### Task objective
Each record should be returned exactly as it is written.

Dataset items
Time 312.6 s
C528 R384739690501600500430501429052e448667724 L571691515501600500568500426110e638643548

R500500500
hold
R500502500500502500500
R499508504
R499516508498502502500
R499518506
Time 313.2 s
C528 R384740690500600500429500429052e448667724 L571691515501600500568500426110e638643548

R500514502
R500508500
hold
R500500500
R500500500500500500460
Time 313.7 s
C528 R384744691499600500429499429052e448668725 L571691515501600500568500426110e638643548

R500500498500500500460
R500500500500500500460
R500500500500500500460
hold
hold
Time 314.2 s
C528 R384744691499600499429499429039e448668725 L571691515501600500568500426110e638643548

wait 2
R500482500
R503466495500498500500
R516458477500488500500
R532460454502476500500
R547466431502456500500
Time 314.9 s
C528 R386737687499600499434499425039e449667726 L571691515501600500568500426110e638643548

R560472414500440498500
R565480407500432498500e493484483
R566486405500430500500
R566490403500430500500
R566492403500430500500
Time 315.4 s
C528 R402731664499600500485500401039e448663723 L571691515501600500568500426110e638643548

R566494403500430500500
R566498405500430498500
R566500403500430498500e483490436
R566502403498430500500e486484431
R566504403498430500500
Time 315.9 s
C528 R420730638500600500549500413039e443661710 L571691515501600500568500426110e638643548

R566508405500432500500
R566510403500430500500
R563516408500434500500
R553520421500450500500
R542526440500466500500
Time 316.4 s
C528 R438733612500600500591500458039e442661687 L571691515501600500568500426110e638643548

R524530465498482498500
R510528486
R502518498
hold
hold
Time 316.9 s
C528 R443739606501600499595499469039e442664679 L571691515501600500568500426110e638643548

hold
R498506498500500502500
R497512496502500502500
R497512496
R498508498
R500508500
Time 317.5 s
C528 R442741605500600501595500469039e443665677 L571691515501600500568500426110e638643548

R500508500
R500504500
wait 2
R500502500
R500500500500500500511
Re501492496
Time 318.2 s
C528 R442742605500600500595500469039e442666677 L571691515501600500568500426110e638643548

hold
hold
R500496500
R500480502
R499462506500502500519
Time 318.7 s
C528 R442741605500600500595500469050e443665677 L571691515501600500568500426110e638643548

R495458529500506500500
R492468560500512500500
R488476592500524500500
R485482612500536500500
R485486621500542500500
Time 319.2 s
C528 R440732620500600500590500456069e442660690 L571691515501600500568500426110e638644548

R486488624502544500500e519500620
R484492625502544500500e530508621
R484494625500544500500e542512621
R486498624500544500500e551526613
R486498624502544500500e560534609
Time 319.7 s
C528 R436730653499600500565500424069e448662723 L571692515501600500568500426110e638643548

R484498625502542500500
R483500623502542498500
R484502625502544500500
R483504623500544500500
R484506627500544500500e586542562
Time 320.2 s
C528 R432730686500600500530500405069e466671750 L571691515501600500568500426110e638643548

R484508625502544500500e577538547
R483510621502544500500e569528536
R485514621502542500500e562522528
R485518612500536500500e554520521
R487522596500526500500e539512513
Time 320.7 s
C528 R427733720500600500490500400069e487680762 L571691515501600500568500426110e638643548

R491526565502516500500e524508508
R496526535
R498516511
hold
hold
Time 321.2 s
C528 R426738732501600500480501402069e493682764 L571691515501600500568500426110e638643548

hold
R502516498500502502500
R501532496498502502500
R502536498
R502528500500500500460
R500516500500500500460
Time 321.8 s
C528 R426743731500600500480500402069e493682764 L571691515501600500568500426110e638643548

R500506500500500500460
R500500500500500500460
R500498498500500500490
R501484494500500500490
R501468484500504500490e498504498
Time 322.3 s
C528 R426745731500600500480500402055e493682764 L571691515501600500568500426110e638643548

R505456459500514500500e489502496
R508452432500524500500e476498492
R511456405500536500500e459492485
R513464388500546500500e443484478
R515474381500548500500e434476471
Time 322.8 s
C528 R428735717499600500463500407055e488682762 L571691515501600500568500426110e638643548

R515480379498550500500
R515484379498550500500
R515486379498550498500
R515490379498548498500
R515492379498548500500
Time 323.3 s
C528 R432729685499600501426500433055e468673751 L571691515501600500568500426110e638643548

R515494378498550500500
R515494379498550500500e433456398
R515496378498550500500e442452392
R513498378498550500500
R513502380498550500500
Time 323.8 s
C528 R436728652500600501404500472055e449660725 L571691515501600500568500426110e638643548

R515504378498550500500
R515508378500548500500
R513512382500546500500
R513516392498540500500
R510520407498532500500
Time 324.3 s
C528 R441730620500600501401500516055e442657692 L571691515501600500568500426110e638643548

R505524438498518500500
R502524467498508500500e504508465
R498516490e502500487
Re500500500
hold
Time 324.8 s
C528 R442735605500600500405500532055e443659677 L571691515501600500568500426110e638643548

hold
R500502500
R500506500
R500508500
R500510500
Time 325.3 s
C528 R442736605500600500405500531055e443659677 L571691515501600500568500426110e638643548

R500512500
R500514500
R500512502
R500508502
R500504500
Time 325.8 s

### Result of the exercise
Time 312.6 s
C528 R384739690501600500430501429052e448667724 L571691515501600500568500426110e638643548

R500500500
hold
R500502500500502500500
R499508504
R499516508498502502500
R499518506
Time 313.2 s
C528 R384740690500600500429500429052e448667724 L571691515501600500568500426110e638643548

R500514502
R500508500
hold
R500500500
R500500500500500500460
Time 313.7 s
C528 R384744691499600500429499429052e448668725 L571691515501600500568500426110e638643548

R500500498500500500460
R500500500500500500460
R500500500500500500460
hold
hold
Time 314.2 s
C528 R384744691499600499429499429039e448668725 L571691515501600500568500426110e638643548

wait 2
R500482500
R503466495500498500500
R516458477500488500500
R532460454502476500500
R547466431502456500500
Time 314.9 s
C528 R386737687499600499434499425039e449667726 L571691515501600500568500426110e638643548

R560472414500440498500
R565480407500432498500e493484483
R566486405500430500500
R566490403500430500500
R566492403500430500500
Time 315.4 s
C528 R402731664499600500485500401039e448663723 L571691515501600500568500426110e638643548

R566494403500430500500
R566498405500430498500
R566500403500430498500e483490436
R566502403498430500500e486484431
R566504403498430500500
Time 315.9 s
C528 R420730638500600500549500413039e443661710 L571691515501600500568500426110e638643548

R566508405500432500500
R566510403500430500500
R563516408500434500500
R553520421500450500500
R542526440500466500500
Time 316.4 s
C528 R438733612500600500591500458039e442661687 L571691515501600500568500426110e638643548

R524530465498482498500
R510528486
R502518498
hold
hold
Time 316.9 s
C528 R443739606501600499595499469039e442664679 L571691515501600500568500426110e638643548

hold
R498506498500500502500
R497512496502500502500
R497512496
R498508498
R500508500
Time 317.5 s
C528 R442741605500600501595500469039e443665677 L571691515501600500568500426110e638643548

R500508500
R500504500
wait 2
R500502500
R500500500500500500511
Re501492496
Time 318.2 s
C528 R442742605500600500595500469039e442666677 L571691515501600500568500426110e638643548

hold
hold
R500496500
R500480502
R499462506500502500519
Time 318.7 s
C528 R442741605500600500595500469050e443665677 L571691515501600500568500426110e638643548

R495458529500506500500
R492468560500512500500
R488476592500524500500
R485482612500536500500
R485486621500542500500
Time 319.2 s
C528 R440732620500600500590500456069e442660690 L571691515501600500568500426110e638644548

R486488624502544500500e519500620
R484492625502544500500e530508621
R484494625500544500500e542512621
R486498624500544500500e551526613
R486498624502544500500e560534609
Time 319.7 s
C528 R436730653499600500565500424069e448662723 L571692515501600500568500426110e638643548

R484498625502542500500
R483500623502542498500
R484502625502544500500
R483504623500544500500
R484506627500544500500e586542562
Time 320.2 s
C528 R432730686500600500530500405069e466671750 L571691515501600500568500426110e638643548

R484508625502544500500e577538547
R483510621502544500500e569528536
R485514621502542500500e562522528
R485518612500536500500e554520521
R487522596500526500500e539512513
Time 320.7 s
C528 R427733720500600500490500400069e487680762 L571691515501600500568500426110e638643548

R491526565502516500500e524508508
R496526535
R498516511
hold
hold
Time 321.2 s
C528 R426738732501600500480501402069e493682764 L571691515501600500568500426110e638643548

hold
R502516498500502502500
R501532496498502502500
R502536498
R502528500500500500460
R500516500500500500460
Time 321.8 s
C528 R426743731500600500480500402069e493682764 L571691515501600500568500426110e638643548

R500506500500500500460
R500500500500500500460
R500498498500500500490
R501484494500500500490
R501468484500504500490e498504498
Time 322.3 s
C528 R426745731500600500480500402055e493682764 L571691515501600500568500426110e638643548

R505456459500514500500e489502496
R508452432500524500500e476498492
R511456405500536500500e459492485
R513464388500546500500e443484478
R515474381500548500500e434476471
Time 322.8 s
C528 R428735717499600500463500407055e488682762 L571691515501600500568500426110e638643548

R515480379498550500500
R515484379498550500500
R515486379498550498500
R515490379498548498500
R515492379498548500500
Time 323.3 s
C528 R432729685499600501426500433055e468673751 L571691515501600500568500426110e638643548

R515494378498550500500
R515494379498550500500e433456398
R515496378498550500500e442452392
R513498378498550500500
R513502380498550500500
Time 323.8 s
C528 R436728652500600501404500472055e449660725 L571691515501600500568500426110e638643548

R515504378498550500500
R515508378500548500500
R513512382500546500500
R513516392498540500500
R510520407498532500500
Time 324.3 s
C528 R441730620500600501401500516055e442657692 L571691515501600500568500426110e638643548

R505524438498518500500
R502524467498508500500e504508465
R498516490e502500487
Re500500500
hold
Time 324.8 s
C528 R442735605500600500405500532055e443659677 L571691515501600500568500426110e638643548

hold
R500502500
R500506500
R500508500
R500510500
Time 325.3 s
C528 R442736605500600500405500531055e443659677 L571691515501600500568500426110e638643548

R500512500
R500514500
R500512502
R500508502
R500504500
Time 325.8 s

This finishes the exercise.